Entertainment

The Forty-Year-Old Version Is A Love Letter To Radha Blank's Family Of Artists

“I don't know that I would be the same person without that. The film is celebrating them.”

by Ivana Rihter
Radha Blank
Netflix

Radha Blank — whose directorial debut, The Forty-Year-Old Version, is out on Netflix now — has a lot in common with her film's protagonist. Blank and the fictionalized Radha are both playwrights and native New Yorkers. Each come from an artist mother and a jazz musician father. And both Radhas have dabbled in rap, creating music under the moniker RadhamMUSPrime. The Forty-Year-Old Version , which Blank starred in, wrote, directed, and produced, is her story through and through — and the process of making the film helped Blank find light in her darkest moments.

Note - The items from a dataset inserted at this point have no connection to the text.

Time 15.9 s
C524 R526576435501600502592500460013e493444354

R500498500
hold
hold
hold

When we first meet the fictional Radha, she's trying to get her new play, Harlem Ave, produced by a theater bigwig. But the white, male producer would much rather see Radha pen a Harriet Tubman musical than explore the culture of her neighborhood on the stage. Radha is tired of struggling and she's also tired of all the rejection. “In my very early 20s I was writing plays and I really thought that by the time I reached 30, I would have had a breakthrough," tells Bustle of weaving in her own personal frustrations into the film. "Then by the time I was 30 I was writing ensemble plays, doing a little TV writing. And by the time I [turned] 40? [the breakthrough] didn't happen."

In The Forty-Year-Old Version, Radha also reckons with turning 40 and still not having "made it." Which coalesces in a mid-life crisis of sorts — one that inspires Radha to take up rapping while also giving into her white producer's more commercialized vision for Harlem Ave. Without giving too much away, Radha discovers that she's prolific at rapping, but that she should've stuck to her guns about revising Harlem Ave.

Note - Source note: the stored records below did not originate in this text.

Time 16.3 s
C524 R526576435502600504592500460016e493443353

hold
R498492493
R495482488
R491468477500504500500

But the pressure to conform to a gatekeeper's vision for your work is something Blank identifies with. "[They were] looking for [stories] about a certain kind of Black life, one that assuages the guilt and the fears of white patrons,” says Blank of the feedback her plays were often met with. So she decided to shake up her approach. "I realized I was relying on people outside of me too much, on the gatekeepers flagging me, so I had to turn to the DIY model."

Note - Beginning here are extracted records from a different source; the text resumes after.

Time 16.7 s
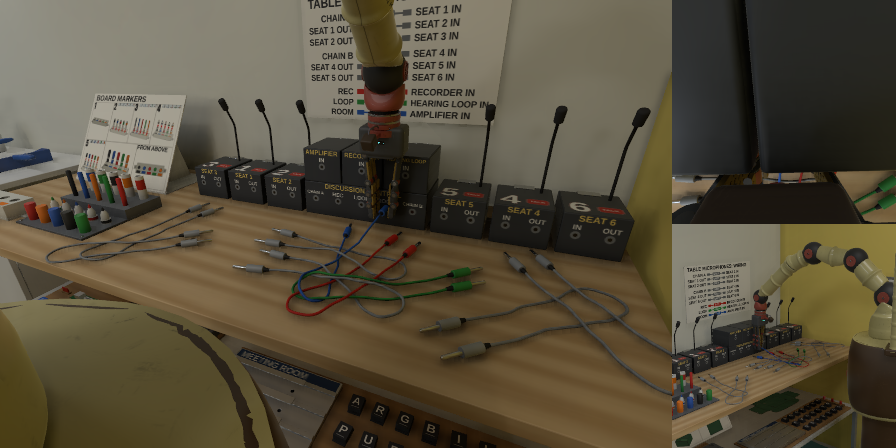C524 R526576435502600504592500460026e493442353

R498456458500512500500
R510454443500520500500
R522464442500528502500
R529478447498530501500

Which led Blank to create The Forty-Year-Old Version. In its first iteration the project was a web series, but when Blank’s mother passed away she rewrote it as a feature film. The movie weaves together Blank's grief, her struggle to make it as an artist on her own terms, and the societal pressures that come with aging. Yet above all else, The Forty-Year-Old Version is a love letter to Blank's family. “[The film] made me have an appreciation for my parents and everything that they went through [as struggling artists],” says Blank. “I don't know that I would be the same person without that. The film is celebrating them.”